Midlands Graduate School 2017

9 - 13 April, 2017

Lightning Talks

Modeling and Verification of Stealth Attacks on Security Protocols - Rajiv Ranjan Singh

Security protocols claim to provide security guarantees to end users while transacting online even in the presence of a powerful adversary. The advancement in technology has led to better secure protocols replacing their vulnerable predecessors. Attackers have also come up with newer classes of attacks on security protocols to exploit the vulnerabilities present. This situation challenges the protocol designers to design better protocols, historically an arduous task. The famous Needham-Schroeder public key protocol was broken and fixed after 17 years.

Protocol designers employ many techniques from testing and modeling to formal verification of security properties. They also perform conformance tests to make sure that the protocol implementations adheres to specifications and hence less likely to be attacked. One of the classes of attacks which is both hard to find and model is stealth attack. A stealth attack on a security protocol is an attack which does not alter the normal run of the protocol and hence harder to detect. To detect these attacks, we need to first develop a formal model to define and detect the stealth attacks. In this work, we will study the behaviour of security protocols under attacks and verify various security guarantees. Apart from studying the logs, we will use a mix of manual analysis and protocol verification tools such as TAMARIN Prover for the purpose. We look forward to proposing various techniques of identifying stealth attacks, including preparing a framework for separating stealth attacks from non-stealth attacks.
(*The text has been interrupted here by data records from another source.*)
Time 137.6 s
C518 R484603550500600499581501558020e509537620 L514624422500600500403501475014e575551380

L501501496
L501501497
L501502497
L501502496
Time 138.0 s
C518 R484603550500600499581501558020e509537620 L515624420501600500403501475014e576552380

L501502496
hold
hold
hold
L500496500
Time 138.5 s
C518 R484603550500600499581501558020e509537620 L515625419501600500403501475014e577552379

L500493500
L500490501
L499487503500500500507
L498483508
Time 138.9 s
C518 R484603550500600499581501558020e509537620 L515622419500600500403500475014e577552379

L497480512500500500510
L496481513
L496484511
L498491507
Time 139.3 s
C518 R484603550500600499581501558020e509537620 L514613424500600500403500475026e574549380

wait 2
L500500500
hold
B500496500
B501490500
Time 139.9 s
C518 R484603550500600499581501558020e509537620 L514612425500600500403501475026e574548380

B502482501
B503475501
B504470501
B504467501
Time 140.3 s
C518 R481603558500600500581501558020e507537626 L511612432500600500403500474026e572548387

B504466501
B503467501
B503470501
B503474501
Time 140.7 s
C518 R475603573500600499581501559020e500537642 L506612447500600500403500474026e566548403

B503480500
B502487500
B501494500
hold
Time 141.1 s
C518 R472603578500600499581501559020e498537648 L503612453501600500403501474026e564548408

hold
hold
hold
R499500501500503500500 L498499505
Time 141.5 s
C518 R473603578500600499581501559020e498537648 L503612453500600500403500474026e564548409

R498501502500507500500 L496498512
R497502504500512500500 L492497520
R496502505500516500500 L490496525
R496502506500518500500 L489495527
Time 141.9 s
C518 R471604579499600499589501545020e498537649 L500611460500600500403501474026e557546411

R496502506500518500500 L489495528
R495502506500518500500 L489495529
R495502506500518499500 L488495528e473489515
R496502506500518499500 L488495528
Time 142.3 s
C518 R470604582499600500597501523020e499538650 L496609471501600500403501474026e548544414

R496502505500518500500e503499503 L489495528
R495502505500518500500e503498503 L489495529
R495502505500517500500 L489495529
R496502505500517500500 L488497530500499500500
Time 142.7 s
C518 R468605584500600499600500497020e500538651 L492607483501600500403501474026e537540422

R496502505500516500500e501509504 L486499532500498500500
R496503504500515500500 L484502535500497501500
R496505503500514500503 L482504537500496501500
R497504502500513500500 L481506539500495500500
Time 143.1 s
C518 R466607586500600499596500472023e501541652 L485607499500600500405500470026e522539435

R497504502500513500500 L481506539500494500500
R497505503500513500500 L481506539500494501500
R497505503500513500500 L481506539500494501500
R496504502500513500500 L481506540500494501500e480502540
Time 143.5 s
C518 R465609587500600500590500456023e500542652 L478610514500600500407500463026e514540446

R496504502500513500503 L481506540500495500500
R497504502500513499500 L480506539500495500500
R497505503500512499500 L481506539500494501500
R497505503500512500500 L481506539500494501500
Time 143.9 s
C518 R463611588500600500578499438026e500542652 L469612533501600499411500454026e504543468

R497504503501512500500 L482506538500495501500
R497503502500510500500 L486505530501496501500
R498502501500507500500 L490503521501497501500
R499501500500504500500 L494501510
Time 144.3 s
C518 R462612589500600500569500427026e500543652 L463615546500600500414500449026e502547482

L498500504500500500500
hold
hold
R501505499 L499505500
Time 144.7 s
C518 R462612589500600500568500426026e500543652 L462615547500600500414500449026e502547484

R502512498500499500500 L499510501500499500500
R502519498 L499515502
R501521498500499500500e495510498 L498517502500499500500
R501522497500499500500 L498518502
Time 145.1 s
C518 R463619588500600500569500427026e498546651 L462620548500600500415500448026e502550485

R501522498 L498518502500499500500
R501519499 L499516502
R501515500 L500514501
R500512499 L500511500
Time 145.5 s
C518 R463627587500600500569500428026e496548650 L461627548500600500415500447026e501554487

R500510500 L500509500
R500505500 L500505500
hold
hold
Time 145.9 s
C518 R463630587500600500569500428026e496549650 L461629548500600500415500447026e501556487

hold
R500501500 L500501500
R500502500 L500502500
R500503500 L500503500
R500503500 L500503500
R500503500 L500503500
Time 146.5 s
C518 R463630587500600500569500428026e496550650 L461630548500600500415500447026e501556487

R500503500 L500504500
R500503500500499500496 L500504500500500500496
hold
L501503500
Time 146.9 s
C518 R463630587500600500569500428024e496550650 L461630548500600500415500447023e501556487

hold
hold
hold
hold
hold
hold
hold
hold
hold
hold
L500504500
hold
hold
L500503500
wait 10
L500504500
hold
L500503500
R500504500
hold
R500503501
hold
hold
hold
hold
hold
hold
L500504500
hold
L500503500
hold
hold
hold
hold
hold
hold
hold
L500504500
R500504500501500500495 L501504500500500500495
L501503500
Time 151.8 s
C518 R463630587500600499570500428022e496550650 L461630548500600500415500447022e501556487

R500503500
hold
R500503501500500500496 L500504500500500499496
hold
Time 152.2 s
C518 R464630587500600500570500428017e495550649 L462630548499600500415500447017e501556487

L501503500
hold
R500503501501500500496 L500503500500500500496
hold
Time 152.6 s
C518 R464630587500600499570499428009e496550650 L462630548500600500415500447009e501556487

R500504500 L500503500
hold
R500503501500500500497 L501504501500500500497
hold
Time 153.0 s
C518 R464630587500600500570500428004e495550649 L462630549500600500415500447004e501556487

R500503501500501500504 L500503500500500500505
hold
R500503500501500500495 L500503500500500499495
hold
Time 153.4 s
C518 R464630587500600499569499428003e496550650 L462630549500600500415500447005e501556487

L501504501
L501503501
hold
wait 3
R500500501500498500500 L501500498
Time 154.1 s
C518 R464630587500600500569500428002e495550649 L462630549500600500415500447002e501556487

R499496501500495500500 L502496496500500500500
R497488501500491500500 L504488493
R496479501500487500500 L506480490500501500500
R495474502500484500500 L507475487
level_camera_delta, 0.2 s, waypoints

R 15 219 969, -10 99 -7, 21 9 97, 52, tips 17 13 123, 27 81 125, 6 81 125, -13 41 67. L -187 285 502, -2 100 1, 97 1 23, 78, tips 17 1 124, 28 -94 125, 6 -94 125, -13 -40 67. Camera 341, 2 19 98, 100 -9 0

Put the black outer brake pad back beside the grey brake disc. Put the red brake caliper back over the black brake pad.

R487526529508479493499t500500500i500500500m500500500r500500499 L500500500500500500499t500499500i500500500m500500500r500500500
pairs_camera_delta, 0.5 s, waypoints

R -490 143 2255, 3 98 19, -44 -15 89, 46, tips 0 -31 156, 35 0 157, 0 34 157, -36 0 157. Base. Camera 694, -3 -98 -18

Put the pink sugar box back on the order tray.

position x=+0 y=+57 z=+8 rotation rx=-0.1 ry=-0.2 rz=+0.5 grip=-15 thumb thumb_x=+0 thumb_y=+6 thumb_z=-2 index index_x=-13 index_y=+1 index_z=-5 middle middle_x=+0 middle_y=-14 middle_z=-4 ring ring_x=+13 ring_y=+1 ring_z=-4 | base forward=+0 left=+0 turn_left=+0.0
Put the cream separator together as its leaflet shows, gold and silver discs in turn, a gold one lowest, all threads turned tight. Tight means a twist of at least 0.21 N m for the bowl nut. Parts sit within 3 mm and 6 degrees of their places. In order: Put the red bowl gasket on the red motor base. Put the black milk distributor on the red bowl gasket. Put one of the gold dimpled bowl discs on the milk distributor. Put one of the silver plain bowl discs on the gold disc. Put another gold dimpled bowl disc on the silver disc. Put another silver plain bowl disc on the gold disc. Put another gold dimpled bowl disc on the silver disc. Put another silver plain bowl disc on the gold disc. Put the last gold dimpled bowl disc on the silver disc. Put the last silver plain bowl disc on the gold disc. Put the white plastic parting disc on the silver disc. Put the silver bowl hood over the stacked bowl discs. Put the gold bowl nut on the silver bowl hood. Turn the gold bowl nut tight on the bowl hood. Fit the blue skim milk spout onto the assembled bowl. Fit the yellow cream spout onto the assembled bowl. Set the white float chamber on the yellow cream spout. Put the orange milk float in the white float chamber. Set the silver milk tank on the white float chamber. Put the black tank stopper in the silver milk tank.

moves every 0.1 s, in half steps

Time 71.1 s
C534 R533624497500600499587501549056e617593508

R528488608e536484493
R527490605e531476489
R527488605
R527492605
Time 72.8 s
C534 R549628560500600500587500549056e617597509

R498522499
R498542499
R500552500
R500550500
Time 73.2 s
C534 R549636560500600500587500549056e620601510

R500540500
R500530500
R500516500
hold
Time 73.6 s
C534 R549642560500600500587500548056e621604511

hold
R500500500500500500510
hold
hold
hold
Agile Effort Estimation - Natasha Nigar

Software projects that are over-budget, delivered late, and fall short of users’ expectations have been a challenge in software engineering for decades. The success or failure of a software project heavily depends on the accuracy of effort estimation. The software project cost is primarily estimated based on effort which is defined as the time taken by the software development team members for individual tasks completion. Therefore, accurate effort estimation has gained highest importance due to exponential growth of large scale software applications. This research contributes by presenting a novel approach for effort estimation in ‘Agile Software development’ (ASD). In ASD, changes in customer requirements are proactively incorporated while delivering software projects within budget and time. We shall formulate effort estimation as the search-based problem and use computational intelligence techniques, such as evolutionary algorithms, to address following limitations in the current research for agile effort estimation.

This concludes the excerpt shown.